In a win for San Francisco’s battered Downtown, the renowned Crustacean restaurant will open in newly constructed digs in the Financial District.
The Euro-Asian fusion eatery founded in Nob Hill by chef Helene An plans to open a 5,700-square-foot restaurant under construction at 91 Pine Street, the San Francisco Business Times reported.
The Vietnamese restaurant known for its garlic noodles and whole roasted Dungeness crab could be a boon to Downtown. The office vacancy in San Francisco is nearly 28 percent, according to CBRE, which has put the city on a national watchlist for “the most empty downtown in America.”
The Financial District, among the neighborhoods hardest hit by dwindling foot traffic, has been the subject of at least one makeover attempting to revive its cultural heartbeat.
Crustacean hopes to open into the larger quarters at Battery and Pine streets in time for the year-end holiday season, Kenneth Lew, a managing member of the restaurant’s House of An hospitality group, told the newspaper. It also wants to draw diners from conferences at the nearby Moscone Center,
The move is prompted by Crustacean approaching the end of its lease at 1475 Polk Street. Its new location will allow for an upgraded kitchen.

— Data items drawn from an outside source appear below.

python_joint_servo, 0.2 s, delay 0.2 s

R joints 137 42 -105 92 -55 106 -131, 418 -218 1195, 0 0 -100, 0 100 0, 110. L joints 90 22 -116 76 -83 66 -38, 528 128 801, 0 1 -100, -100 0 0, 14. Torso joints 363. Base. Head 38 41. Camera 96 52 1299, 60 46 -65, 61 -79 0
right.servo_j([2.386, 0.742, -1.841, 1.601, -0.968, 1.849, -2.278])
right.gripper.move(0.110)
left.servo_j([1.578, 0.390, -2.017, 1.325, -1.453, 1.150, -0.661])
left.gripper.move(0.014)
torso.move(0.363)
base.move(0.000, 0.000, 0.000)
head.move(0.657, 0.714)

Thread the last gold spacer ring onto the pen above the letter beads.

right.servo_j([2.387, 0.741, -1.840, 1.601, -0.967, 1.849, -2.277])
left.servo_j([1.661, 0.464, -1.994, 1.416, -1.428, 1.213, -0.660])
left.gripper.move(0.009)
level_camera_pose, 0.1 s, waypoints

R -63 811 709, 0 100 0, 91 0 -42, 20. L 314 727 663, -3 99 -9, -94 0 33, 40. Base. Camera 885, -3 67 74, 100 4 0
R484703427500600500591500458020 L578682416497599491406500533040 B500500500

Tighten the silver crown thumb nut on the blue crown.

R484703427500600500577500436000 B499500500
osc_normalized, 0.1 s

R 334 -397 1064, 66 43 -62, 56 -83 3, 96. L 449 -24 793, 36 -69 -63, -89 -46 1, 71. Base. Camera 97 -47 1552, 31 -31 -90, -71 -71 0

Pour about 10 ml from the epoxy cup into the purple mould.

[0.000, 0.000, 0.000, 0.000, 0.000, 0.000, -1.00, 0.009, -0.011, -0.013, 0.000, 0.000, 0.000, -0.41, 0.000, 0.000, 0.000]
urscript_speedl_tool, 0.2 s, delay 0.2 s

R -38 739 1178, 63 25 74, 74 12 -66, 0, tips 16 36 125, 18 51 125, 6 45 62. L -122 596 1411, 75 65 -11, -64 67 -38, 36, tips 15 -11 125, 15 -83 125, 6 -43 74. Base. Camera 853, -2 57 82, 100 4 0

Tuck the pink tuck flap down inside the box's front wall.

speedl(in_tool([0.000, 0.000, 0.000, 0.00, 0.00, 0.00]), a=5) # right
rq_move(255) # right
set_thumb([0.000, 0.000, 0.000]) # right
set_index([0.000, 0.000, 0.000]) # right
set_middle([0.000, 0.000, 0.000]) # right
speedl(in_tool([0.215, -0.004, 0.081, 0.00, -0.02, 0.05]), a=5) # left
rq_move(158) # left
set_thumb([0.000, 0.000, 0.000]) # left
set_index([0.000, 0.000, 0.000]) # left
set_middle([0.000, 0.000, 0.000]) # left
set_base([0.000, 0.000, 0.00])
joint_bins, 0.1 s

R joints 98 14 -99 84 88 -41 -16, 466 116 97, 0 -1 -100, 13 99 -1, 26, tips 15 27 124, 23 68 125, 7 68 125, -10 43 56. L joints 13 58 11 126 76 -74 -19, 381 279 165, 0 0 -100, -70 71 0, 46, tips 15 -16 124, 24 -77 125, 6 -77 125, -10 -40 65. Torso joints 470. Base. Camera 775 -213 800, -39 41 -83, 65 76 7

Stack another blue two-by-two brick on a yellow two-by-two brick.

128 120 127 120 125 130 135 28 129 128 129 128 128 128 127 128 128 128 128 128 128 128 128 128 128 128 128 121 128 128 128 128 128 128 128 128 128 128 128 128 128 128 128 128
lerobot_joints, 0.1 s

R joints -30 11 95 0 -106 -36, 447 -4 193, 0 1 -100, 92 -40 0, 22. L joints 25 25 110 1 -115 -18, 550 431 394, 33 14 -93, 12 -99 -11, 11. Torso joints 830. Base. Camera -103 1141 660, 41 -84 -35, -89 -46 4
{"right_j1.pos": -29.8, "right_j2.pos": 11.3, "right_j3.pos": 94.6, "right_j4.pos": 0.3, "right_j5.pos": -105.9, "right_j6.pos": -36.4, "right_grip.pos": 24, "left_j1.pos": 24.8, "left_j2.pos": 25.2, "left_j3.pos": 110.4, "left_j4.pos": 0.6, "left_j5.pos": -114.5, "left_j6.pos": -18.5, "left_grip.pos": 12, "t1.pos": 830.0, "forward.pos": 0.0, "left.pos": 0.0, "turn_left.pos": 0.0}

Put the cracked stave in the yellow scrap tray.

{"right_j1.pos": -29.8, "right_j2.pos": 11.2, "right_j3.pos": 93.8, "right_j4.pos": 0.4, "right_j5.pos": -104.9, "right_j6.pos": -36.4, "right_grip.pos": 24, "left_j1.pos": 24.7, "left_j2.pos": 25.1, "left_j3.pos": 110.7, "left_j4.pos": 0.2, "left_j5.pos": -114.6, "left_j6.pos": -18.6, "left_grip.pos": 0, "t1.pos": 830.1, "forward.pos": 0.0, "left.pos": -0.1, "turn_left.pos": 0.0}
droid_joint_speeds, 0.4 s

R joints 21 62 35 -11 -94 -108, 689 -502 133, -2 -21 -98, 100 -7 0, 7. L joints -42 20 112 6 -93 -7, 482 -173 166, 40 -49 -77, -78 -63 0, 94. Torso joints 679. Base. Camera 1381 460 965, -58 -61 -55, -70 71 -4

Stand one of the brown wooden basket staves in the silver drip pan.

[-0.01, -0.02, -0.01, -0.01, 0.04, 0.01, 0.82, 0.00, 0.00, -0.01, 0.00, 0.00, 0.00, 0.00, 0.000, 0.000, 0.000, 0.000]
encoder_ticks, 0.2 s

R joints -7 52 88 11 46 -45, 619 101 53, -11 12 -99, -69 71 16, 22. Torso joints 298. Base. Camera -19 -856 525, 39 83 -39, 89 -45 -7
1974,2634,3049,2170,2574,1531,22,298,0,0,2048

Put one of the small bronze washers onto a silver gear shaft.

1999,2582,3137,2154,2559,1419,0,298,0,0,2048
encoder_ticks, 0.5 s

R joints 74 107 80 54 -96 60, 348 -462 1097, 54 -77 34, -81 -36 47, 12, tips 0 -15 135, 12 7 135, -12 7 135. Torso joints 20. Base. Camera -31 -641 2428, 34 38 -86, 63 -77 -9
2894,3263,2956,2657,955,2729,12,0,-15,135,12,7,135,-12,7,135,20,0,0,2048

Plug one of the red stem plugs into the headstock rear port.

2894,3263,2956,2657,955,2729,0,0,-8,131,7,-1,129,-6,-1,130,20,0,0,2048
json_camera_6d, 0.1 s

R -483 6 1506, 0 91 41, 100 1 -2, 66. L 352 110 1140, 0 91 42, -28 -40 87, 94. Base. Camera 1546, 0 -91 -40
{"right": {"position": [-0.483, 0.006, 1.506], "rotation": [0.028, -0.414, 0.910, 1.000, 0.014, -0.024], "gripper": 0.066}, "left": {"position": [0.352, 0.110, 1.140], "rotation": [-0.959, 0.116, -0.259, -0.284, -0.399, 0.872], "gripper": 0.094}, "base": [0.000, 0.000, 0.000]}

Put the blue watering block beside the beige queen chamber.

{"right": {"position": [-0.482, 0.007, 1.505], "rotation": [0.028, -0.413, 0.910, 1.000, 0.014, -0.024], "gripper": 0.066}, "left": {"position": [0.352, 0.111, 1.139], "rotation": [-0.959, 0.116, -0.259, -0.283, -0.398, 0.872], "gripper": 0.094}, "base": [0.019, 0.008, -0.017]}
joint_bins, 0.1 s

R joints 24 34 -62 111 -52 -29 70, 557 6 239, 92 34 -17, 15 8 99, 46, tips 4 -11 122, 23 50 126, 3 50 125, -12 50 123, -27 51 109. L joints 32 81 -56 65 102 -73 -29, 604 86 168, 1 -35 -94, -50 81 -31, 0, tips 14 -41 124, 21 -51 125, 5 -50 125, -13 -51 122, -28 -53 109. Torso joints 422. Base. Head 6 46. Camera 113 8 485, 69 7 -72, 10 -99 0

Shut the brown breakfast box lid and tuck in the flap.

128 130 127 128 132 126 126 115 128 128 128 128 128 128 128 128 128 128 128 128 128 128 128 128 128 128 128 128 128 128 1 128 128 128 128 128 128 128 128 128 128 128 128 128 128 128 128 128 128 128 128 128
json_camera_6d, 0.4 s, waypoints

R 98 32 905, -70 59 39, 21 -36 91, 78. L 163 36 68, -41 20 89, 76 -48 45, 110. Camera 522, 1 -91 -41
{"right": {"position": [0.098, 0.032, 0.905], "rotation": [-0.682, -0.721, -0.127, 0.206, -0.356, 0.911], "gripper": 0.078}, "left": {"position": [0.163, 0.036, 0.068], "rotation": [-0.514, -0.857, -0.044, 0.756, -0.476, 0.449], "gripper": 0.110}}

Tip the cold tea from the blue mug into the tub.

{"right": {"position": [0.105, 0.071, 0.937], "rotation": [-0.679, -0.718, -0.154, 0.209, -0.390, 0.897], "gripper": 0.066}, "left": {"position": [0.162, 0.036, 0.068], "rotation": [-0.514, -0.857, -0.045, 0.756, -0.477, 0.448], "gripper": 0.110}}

The restaurant will honor the remainder of its agreement in Nob Hill, but is undecided whether it will try to run two San Francisco restaurants for a spell once the Financial District location opens, Lew said.
House of An operates Crustacean in San Francisco, a Crustacean restaurant in Beverly Hills and Thanh Long in San Francisco.
In 2021, the restaurant firm led by Elizabeth An opened AnQi Shaken & Stirred, a Vietnamese bistro and noodle bar inside the Bloomingdale’s at Westfield Valley Fair in Santa Clara.
Crustacean applied to open its Financial District eatery at the end of 2019. It can fit 145 people in the dining room and nine at the bar, according to planning documents.
The new look will be “modern and clean,” according to JH2 Architects, the Newport Beach-based firm that also designed a renovation in 2018 of the Crustacean in Beverly Hills.
The restaurant will have a bar surrounded by marble columns, according to renderings. On the ceiling a pattern of overlapping triangles, composed of backlit metal and fabric strings, allowing soft light to fill the dining room.